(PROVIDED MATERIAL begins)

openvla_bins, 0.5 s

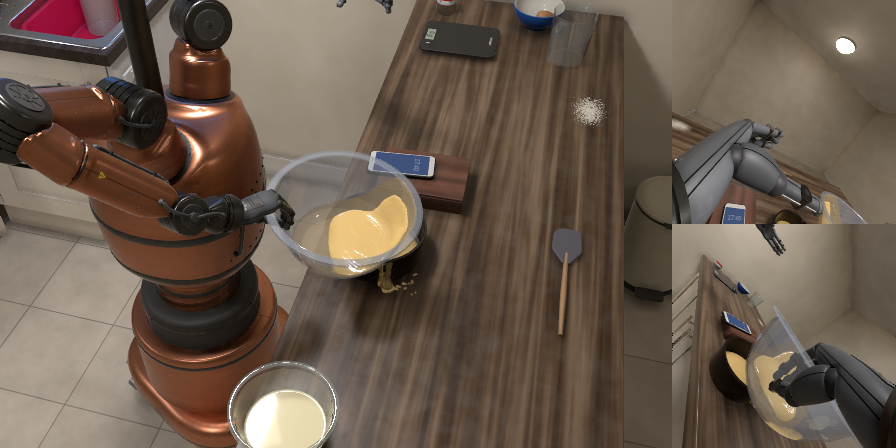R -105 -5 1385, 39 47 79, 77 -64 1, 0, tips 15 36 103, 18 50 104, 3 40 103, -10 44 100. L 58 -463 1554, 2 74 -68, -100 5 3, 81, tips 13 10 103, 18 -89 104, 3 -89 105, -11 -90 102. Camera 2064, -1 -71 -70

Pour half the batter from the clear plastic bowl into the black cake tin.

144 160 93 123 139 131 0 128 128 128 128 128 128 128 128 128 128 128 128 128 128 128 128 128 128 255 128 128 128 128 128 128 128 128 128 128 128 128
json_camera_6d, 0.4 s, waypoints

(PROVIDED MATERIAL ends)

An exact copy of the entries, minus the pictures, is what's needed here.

openvla_bins, 0.5 s

R -105 -5 1385, 39 47 79, 77 -64 1, 0, tips 15 36 103, 18 50 104, 3 40 103, -10 44 100. L 58 -463 1554, 2 74 -68, -100 5 3, 81, tips 13 10 103, 18 -89 104, 3 -89 105, -11 -90 102. Camera 2064, -1 -71 -70

Pour half the batter from the clear plastic bowl into the black cake tin.

144 160 93 123 139 131 0 128 128 128 128 128 128 128 128 128 128 128 128 128 128 128 128 128 128 255 128 128 128 128 128 128 128 128 128 128 128 128
json_camera_6d, 0.4 s, waypoints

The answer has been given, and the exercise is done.